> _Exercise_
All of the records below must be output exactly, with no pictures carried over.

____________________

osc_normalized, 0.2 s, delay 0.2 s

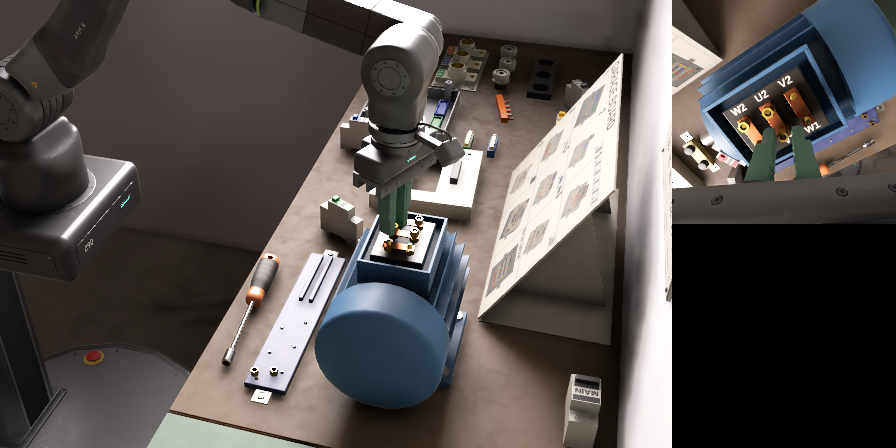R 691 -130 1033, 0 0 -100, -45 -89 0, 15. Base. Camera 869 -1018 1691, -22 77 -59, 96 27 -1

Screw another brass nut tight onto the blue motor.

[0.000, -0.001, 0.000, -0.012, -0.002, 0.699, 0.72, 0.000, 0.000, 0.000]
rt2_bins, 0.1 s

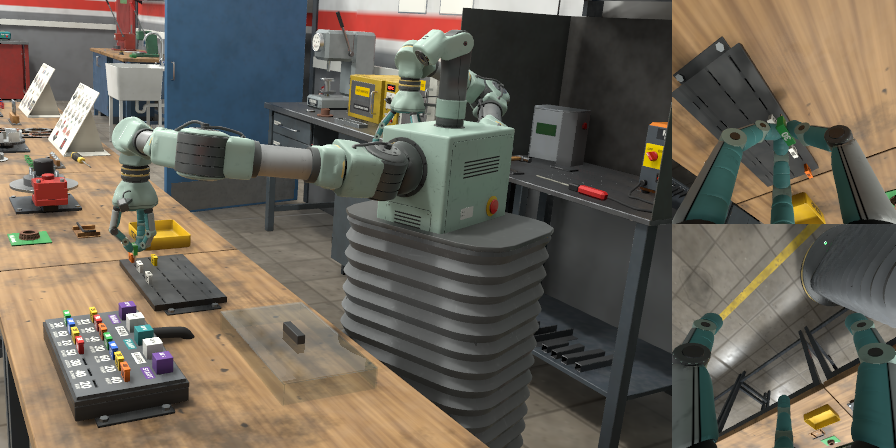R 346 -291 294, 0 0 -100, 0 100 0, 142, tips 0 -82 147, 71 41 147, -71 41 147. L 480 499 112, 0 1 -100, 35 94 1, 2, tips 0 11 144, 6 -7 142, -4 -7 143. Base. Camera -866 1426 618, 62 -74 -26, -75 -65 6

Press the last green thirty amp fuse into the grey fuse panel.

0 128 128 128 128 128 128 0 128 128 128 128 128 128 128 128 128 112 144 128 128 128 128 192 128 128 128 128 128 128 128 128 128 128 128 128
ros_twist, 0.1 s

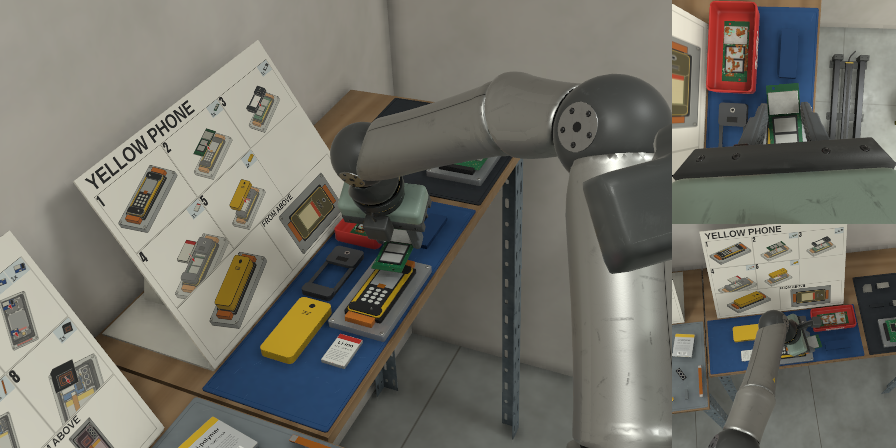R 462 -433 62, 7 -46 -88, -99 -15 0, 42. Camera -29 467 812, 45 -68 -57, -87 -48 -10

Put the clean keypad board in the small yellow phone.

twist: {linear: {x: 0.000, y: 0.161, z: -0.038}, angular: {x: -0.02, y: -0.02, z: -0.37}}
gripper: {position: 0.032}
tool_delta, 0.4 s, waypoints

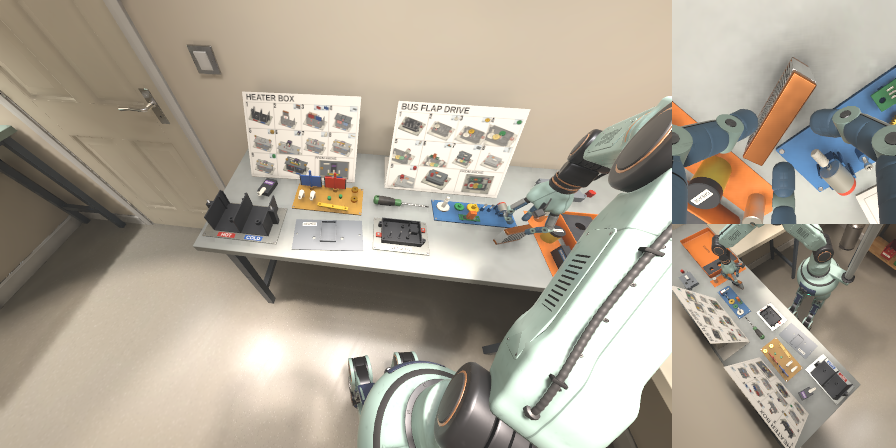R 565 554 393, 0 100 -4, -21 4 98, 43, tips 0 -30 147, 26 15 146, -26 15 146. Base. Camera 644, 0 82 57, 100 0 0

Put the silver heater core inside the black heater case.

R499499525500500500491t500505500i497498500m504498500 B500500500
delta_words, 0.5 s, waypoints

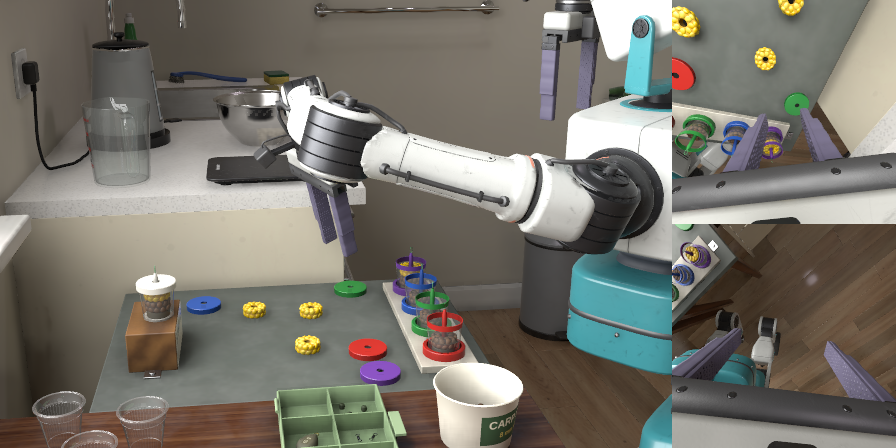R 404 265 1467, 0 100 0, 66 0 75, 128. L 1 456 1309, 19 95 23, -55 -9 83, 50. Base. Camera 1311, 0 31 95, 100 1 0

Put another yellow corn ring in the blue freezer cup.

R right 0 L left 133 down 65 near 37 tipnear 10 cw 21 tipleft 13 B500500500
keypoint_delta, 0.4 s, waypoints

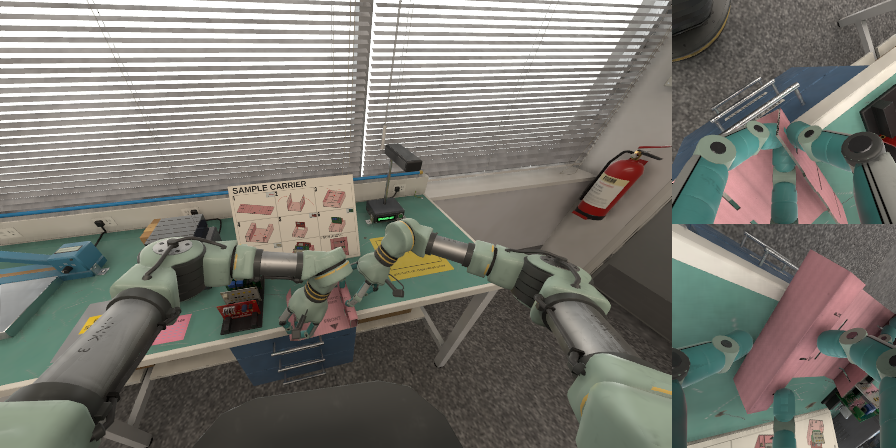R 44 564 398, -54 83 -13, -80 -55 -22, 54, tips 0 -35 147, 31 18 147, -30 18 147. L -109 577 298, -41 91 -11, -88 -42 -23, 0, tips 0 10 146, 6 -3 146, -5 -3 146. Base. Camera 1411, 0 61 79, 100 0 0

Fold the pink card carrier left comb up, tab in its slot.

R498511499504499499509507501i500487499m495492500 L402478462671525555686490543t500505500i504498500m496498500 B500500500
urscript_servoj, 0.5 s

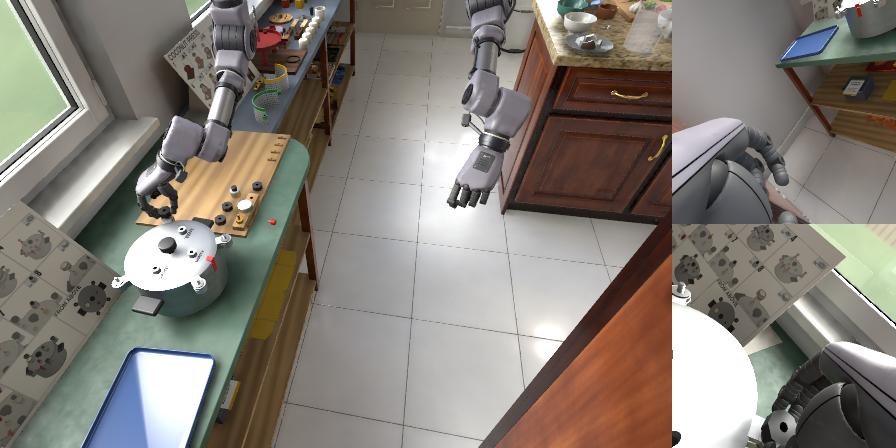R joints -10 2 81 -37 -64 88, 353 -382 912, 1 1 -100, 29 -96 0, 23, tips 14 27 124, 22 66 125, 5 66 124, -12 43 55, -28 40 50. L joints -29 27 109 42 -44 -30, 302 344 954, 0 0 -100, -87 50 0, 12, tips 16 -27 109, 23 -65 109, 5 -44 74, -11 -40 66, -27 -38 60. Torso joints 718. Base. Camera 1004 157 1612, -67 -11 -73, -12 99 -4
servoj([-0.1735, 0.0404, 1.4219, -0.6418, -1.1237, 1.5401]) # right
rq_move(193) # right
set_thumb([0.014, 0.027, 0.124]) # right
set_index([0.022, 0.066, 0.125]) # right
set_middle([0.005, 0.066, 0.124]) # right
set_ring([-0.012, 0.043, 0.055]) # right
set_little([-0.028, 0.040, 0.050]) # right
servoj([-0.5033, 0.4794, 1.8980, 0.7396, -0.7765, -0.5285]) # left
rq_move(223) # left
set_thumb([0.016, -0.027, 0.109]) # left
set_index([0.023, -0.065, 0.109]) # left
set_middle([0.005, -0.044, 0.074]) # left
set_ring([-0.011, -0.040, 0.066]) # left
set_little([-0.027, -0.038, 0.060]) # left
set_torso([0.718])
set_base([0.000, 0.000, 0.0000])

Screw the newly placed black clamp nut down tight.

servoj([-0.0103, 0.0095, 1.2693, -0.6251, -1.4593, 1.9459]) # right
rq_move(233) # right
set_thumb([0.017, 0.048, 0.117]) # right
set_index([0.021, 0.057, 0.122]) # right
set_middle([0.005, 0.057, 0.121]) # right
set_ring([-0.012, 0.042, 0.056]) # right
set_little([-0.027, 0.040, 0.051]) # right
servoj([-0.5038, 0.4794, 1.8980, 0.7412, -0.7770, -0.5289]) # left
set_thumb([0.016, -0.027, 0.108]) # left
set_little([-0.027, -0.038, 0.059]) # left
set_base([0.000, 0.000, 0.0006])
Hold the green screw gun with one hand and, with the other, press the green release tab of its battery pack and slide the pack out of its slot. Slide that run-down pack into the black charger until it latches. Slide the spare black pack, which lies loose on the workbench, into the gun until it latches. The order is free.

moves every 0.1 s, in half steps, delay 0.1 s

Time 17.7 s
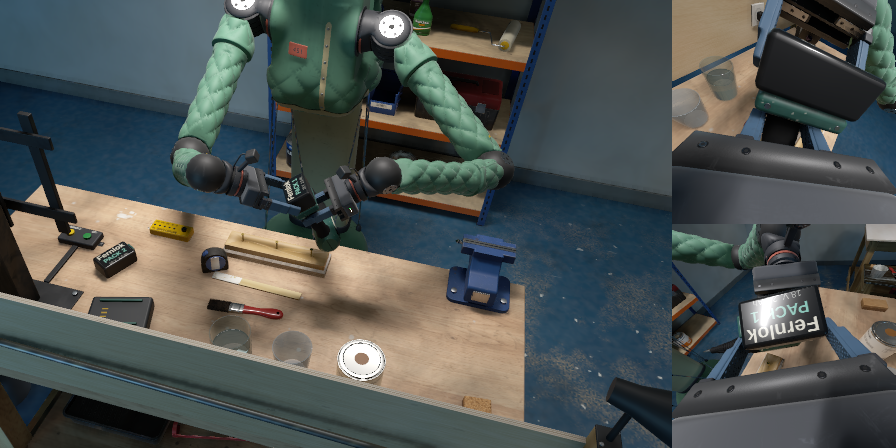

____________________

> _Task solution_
osc_normalized, 0.2 s, delay 0.2 s

R 691 -130 1033, 0 0 -100, -45 -89 0, 15. Base. Camera 869 -1018 1691, -22 77 -59, 96 27 -1

Screw another brass nut tight onto the blue motor.

[0.000, -0.001, 0.000, -0.012, -0.002, 0.699, 0.72, 0.000, 0.000, 0.000]
rt2_bins, 0.1 s

R 346 -291 294, 0 0 -100, 0 100 0, 142, tips 0 -82 147, 71 41 147, -71 41 147. L 480 499 112, 0 1 -100, 35 94 1, 2, tips 0 11 144, 6 -7 142, -4 -7 143. Base. Camera -866 1426 618, 62 -74 -26, -75 -65 6

Press the last green thirty amp fuse into the grey fuse panel.

0 128 128 128 128 128 128 0 128 128 128 128 128 128 128 128 128 112 144 128 128 128 128 192 128 128 128 128 128 128 128 128 128 128 128 128
ros_twist, 0.1 s

R 462 -433 62, 7 -46 -88, -99 -15 0, 42. Camera -29 467 812, 45 -68 -57, -87 -48 -10

Put the clean keypad board in the small yellow phone.

twist: {linear: {x: 0.000, y: 0.161, z: -0.038}, angular: {x: -0.02, y: -0.02, z: -0.37}}
gripper: {position: 0.032}
tool_delta, 0.4 s, waypoints

R 565 554 393, 0 100 -4, -21 4 98, 43, tips 0 -30 147, 26 15 146, -26 15 146. Base. Camera 644, 0 82 57, 100 0 0

Put the silver heater core inside the black heater case.

R499499525500500500491t500505500i497498500m504498500 B500500500
delta_words, 0.5 s, waypoints

R 404 265 1467, 0 100 0, 66 0 75, 128. L 1 456 1309, 19 95 23, -55 -9 83, 50. Base. Camera 1311, 0 31 95, 100 1 0

Put another yellow corn ring in the blue freezer cup.

R right 0 L left 133 down 65 near 37 tipnear 10 cw 21 tipleft 13 B500500500
keypoint_delta, 0.4 s, waypoints

R 44 564 398, -54 83 -13, -80 -55 -22, 54, tips 0 -35 147, 31 18 147, -30 18 147. L -109 577 298, -41 91 -11, -88 -42 -23, 0, tips 0 10 146, 6 -3 146, -5 -3 146. Base. Camera 1411, 0 61 79, 100 0 0

Fold the pink card carrier left comb up, tab in its slot.

R498511499504499499509507501i500487499m495492500 L402478462671525555686490543t500505500i504498500m496498500 B500500500
urscript_servoj, 0.5 s

R joints -10 2 81 -37 -64 88, 353 -382 912, 1 1 -100, 29 -96 0, 23, tips 14 27 124, 22 66 125, 5 66 124, -12 43 55, -28 40 50. L joints -29 27 109 42 -44 -30, 302 344 954, 0 0 -100, -87 50 0, 12, tips 16 -27 109, 23 -65 109, 5 -44 74, -11 -40 66, -27 -38 60. Torso joints 718. Base. Camera 1004 157 1612, -67 -11 -73, -12 99 -4
servoj([-0.1735, 0.0404, 1.4219, -0.6418, -1.1237, 1.5401]) # right
rq_move(193) # right
set_thumb([0.014, 0.027, 0.124]) # right
set_index([0.022, 0.066, 0.125]) # right
set_middle([0.005, 0.066, 0.124]) # right
set_ring([-0.012, 0.043, 0.055]) # right
set_little([-0.028, 0.040, 0.050]) # right
servoj([-0.5033, 0.4794, 1.8980, 0.7396, -0.7765, -0.5285]) # left
rq_move(223) # left
set_thumb([0.016, -0.027, 0.109]) # left
set_index([0.023, -0.065, 0.109]) # left
set_middle([0.005, -0.044, 0.074]) # left
set_ring([-0.011, -0.040, 0.066]) # left
set_little([-0.027, -0.038, 0.060]) # left
set_torso([0.718])
set_base([0.000, 0.000, 0.0000])

Screw the newly placed black clamp nut down tight.

servoj([-0.0103, 0.0095, 1.2693, -0.6251, -1.4593, 1.9459]) # right
rq_move(233) # right
set_thumb([0.017, 0.048, 0.117]) # right
set_index([0.021, 0.057, 0.122]) # right
set_middle([0.005, 0.057, 0.121]) # right
set_ring([-0.012, 0.042, 0.056]) # right
set_little([-0.027, 0.040, 0.051]) # right
servoj([-0.5038, 0.4794, 1.8980, 0.7412, -0.7770, -0.5289]) # left
set_thumb([0.016, -0.027, 0.108]) # left
set_little([-0.027, -0.038, 0.059]) # left
set_base([0.000, 0.000, 0.0006])
Hold the green screw gun with one hand and, with the other, press the green release tab of its battery pack and slide the pack out of its slot. Slide that run-down pack into the black charger until it latches. Slide the spare black pack, which lies loose on the workbench, into the gun until it latches. The order is free.

moves every 0.1 s, in half steps, delay 0.1 s

Time 17.7 s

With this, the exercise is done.